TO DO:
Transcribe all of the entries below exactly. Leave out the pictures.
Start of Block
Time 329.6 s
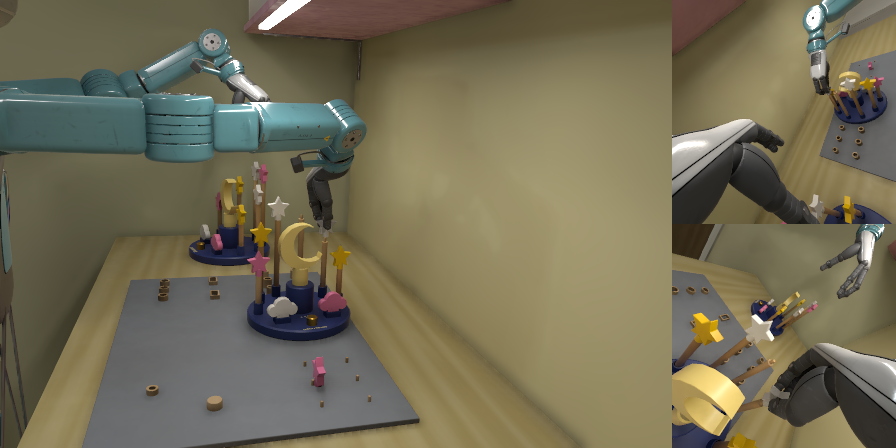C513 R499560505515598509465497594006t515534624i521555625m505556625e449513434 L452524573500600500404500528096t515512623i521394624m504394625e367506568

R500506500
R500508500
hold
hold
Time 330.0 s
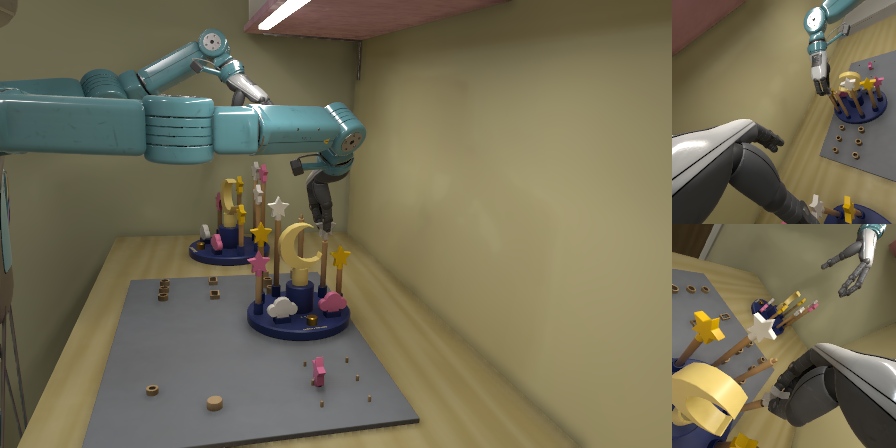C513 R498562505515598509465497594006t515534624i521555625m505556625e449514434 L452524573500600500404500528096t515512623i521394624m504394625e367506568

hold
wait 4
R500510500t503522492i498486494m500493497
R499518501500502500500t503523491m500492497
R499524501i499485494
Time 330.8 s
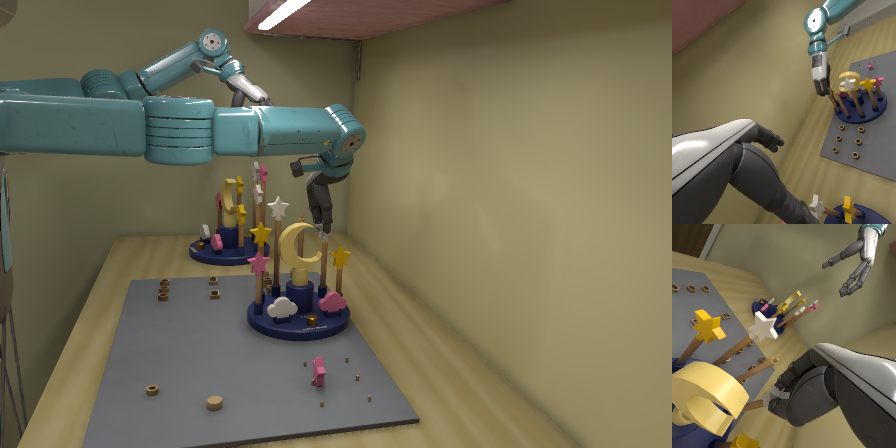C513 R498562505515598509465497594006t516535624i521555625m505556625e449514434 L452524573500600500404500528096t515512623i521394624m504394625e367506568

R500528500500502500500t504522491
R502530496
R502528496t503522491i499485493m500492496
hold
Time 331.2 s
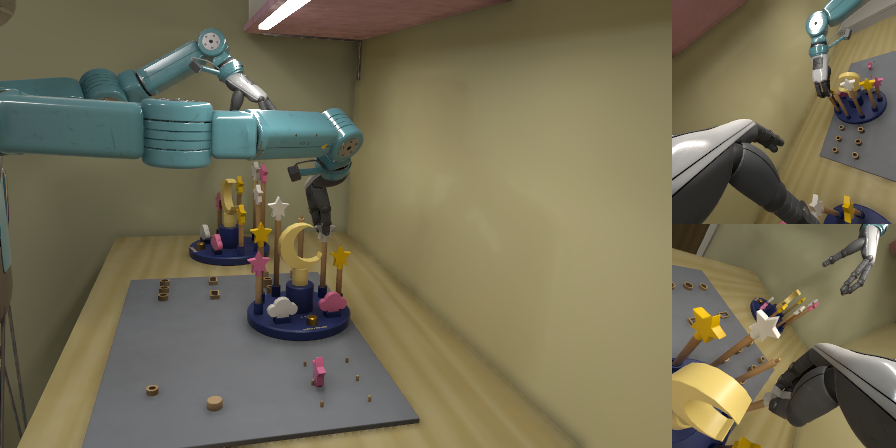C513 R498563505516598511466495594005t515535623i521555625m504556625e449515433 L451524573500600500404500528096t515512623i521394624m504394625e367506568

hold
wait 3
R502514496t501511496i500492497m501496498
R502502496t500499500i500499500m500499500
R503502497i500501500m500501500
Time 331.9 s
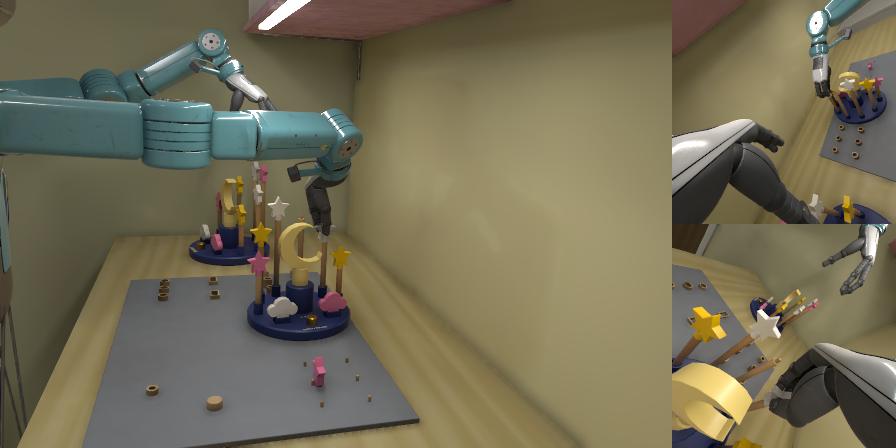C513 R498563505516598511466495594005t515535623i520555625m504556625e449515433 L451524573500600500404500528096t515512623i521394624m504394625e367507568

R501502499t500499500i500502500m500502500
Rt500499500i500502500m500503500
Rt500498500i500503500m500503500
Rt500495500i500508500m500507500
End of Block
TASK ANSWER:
Time 329.6 s
C513 R499560505515598509465497594006t515534624i521555625m505556625e449513434 L452524573500600500404500528096t515512623i521394624m504394625e367506568

R500506500
R500508500
hold
hold
Time 330.0 s
C513 R498562505515598509465497594006t515534624i521555625m505556625e449514434 L452524573500600500404500528096t515512623i521394624m504394625e367506568

hold
wait 4
R500510500t503522492i498486494m500493497
R499518501500502500500t503523491m500492497
R499524501i499485494
Time 330.8 s
C513 R498562505515598509465497594006t516535624i521555625m505556625e449514434 L452524573500600500404500528096t515512623i521394624m504394625e367506568

R500528500500502500500t504522491
R502530496
R502528496t503522491i499485493m500492496
hold
Time 331.2 s
C513 R498563505516598511466495594005t515535623i521555625m504556625e449515433 L451524573500600500404500528096t515512623i521394624m504394625e367506568

hold
wait 3
R502514496t501511496i500492497m501496498
R502502496t500499500i500499500m500499500
R503502497i500501500m500501500
Time 331.9 s
C513 R498563505516598511466495594005t515535623i520555625m504556625e449515433 L451524573500600500404500528096t515512623i521394624m504394625e367507568

R501502499t500499500i500502500m500502500
Rt500499500i500502500m500503500
Rt500498500i500503500m500503500
Rt500495500i500508500m500507500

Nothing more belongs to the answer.